Quelqu'un m'objectera peut-être que ceux que Bodin appelle imposteurs, c'est-à-dire ceux qui imposent ou imaginent les taxes, étant dans la classe des riches, n'auront garde d'épargner les autres à leurs propres dépens, et de se charger eux-mêmes pour soulager les pauvres. Mais il faut rejeter de pareilles idées. Si dans chaque nation ceux à qui le souverain commet le gouvernement des peuples, en étaient les ennemis par état, ce ne serait pas la peine de rechercher ce qu'ils doivent faire pour les rendre heureux. Article de M. ROUSSEAU, citoyen de Genève.

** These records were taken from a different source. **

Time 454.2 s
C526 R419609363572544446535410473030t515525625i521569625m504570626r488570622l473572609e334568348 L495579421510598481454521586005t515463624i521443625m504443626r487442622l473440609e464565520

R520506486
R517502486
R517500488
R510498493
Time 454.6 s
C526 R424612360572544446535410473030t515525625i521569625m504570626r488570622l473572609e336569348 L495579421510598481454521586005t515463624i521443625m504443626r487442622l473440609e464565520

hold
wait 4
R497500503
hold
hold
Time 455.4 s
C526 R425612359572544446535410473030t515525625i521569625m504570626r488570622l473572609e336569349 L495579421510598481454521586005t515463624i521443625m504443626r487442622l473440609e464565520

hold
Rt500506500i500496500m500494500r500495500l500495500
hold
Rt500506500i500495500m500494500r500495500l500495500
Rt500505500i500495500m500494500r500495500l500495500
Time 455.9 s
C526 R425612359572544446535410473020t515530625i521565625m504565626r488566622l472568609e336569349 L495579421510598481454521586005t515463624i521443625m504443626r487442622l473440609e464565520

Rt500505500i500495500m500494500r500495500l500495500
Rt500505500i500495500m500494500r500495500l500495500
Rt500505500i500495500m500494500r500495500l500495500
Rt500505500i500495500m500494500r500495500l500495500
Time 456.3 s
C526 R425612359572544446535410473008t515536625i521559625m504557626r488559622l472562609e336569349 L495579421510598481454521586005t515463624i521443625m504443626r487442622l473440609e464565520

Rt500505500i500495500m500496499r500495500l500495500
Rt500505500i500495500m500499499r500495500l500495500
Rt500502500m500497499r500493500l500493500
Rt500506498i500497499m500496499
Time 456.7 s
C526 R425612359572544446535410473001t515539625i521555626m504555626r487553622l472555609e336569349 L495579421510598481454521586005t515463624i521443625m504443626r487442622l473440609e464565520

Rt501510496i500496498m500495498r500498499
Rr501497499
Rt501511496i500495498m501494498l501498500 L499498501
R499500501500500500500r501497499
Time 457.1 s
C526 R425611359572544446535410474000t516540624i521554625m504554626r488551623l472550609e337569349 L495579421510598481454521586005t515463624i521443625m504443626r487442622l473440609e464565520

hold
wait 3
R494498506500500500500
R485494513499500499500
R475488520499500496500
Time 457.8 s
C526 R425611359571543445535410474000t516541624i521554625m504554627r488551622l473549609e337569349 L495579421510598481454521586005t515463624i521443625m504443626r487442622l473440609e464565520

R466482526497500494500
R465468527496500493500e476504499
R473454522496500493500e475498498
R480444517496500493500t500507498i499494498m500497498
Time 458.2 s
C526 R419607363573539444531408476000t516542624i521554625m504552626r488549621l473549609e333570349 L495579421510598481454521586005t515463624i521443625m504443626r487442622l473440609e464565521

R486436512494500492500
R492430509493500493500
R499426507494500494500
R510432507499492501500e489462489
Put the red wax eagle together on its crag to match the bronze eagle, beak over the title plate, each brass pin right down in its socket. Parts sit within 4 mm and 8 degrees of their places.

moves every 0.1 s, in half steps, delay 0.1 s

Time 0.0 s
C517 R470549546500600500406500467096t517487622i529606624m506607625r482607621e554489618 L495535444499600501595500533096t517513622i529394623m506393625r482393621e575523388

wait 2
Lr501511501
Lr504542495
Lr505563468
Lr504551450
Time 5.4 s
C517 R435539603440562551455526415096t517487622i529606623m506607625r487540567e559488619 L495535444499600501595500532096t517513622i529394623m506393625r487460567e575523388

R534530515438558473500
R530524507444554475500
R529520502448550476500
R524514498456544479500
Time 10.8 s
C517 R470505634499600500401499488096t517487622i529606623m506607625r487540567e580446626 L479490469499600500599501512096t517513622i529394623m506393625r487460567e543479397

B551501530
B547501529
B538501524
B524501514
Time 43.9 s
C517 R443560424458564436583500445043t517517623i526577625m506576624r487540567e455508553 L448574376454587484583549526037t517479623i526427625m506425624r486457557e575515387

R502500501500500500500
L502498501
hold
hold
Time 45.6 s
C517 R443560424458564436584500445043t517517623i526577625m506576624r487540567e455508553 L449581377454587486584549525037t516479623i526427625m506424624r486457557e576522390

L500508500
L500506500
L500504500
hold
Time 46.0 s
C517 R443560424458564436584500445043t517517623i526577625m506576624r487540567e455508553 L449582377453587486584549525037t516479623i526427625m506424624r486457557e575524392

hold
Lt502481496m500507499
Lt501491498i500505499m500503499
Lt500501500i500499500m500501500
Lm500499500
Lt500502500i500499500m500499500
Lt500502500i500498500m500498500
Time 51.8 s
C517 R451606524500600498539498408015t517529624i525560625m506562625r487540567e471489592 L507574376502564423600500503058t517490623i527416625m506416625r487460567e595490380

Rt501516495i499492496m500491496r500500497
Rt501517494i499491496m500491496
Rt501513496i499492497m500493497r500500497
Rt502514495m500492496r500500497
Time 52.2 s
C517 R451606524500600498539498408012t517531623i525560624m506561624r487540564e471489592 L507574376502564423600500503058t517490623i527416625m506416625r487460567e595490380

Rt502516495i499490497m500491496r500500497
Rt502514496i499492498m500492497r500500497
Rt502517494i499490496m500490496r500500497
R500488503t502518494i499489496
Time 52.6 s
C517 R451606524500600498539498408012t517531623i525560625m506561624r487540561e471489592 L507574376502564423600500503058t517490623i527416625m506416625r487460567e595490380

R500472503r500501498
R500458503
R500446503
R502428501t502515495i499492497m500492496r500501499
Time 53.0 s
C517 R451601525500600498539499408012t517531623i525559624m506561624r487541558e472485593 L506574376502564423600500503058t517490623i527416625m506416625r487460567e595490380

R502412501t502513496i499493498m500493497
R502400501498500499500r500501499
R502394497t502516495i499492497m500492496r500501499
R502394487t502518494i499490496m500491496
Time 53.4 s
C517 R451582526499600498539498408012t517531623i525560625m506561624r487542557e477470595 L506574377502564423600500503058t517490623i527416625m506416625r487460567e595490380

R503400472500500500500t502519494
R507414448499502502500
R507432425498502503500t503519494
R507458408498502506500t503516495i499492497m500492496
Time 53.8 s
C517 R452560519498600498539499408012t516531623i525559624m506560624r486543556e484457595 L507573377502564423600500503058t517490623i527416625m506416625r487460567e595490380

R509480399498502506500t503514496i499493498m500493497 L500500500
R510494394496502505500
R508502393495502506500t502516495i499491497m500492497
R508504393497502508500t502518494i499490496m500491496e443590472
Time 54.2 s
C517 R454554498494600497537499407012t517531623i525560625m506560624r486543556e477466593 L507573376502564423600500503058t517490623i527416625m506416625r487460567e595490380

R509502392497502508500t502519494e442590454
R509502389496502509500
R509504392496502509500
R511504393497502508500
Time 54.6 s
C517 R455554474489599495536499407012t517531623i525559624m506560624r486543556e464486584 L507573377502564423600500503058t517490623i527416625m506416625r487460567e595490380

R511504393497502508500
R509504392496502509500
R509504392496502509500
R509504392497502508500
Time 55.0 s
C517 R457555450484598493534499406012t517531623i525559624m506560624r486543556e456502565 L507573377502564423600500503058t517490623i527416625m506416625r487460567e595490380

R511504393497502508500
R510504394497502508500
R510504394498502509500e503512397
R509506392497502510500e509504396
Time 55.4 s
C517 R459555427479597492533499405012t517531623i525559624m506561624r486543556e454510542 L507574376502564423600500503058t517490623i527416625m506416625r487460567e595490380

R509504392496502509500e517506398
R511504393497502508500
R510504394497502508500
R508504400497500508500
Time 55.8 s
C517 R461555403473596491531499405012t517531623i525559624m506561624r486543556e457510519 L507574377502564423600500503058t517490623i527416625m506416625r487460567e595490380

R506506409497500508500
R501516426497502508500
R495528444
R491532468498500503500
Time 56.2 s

* ECONOMIE RUSTIQUE ; c'est l'art de connaître tous les objets utiles et lucratifs de la campagne, de se les procurer, de les conserver, et d'en tirer le plus grand avantage possible. Cette manière de s'enrichir est d'une étendue prodigieuse : c'est un tribut imposé sur tous les êtres de la nature ; les éléments même n'en sont pas exceptés. Ce serait un ouvrage considérable que l'exposition seule des choses qui sont comprises dans l'économie rustique. Voici les principales. Celui qui vivra à la campagne, et qui voudra mettre son séjour à profit, connaitra l'agriculture et le jardinage dans tous leurs détails ; il n'ignorera rien de ce qui concerne les bâtiments nécessaires pour lui, pour sa famille, pour ses domestiques, pour ses animaux, et pour ses différentes récoltes ; la chasse, la pêche, la fauconnerie, les haras, les eaux, les forêts, les différents travaux rustiques ; plusieurs manufactures, telles que celles de la fayence, de la poterie, de la chaux, de la brique, du fer, etc. Quelle que soit l'opinion vulgaire sur la vie d'un homme qui se livre tout entier à ces objets, je n'en connais aucune, sans exception, qui soit plus conforme à la nature, à la santé, à l'étendue des connaissances utiles, à l'élévation de l'esprit, à la simplicité des mœurs, au goût des bonnes choses, à la vertu, au bien public, à l'honnêteté et au bons sens. Voyez en différents endroits de ce dictionnaire ce qui a rapport à l'économie rustique, et consultez les articles CHASSE, PECHE, AGRICULTURE, FAISANDERIE, FAUCONNERIE, JARDINAGE, CULTURE DES TERRES, etc.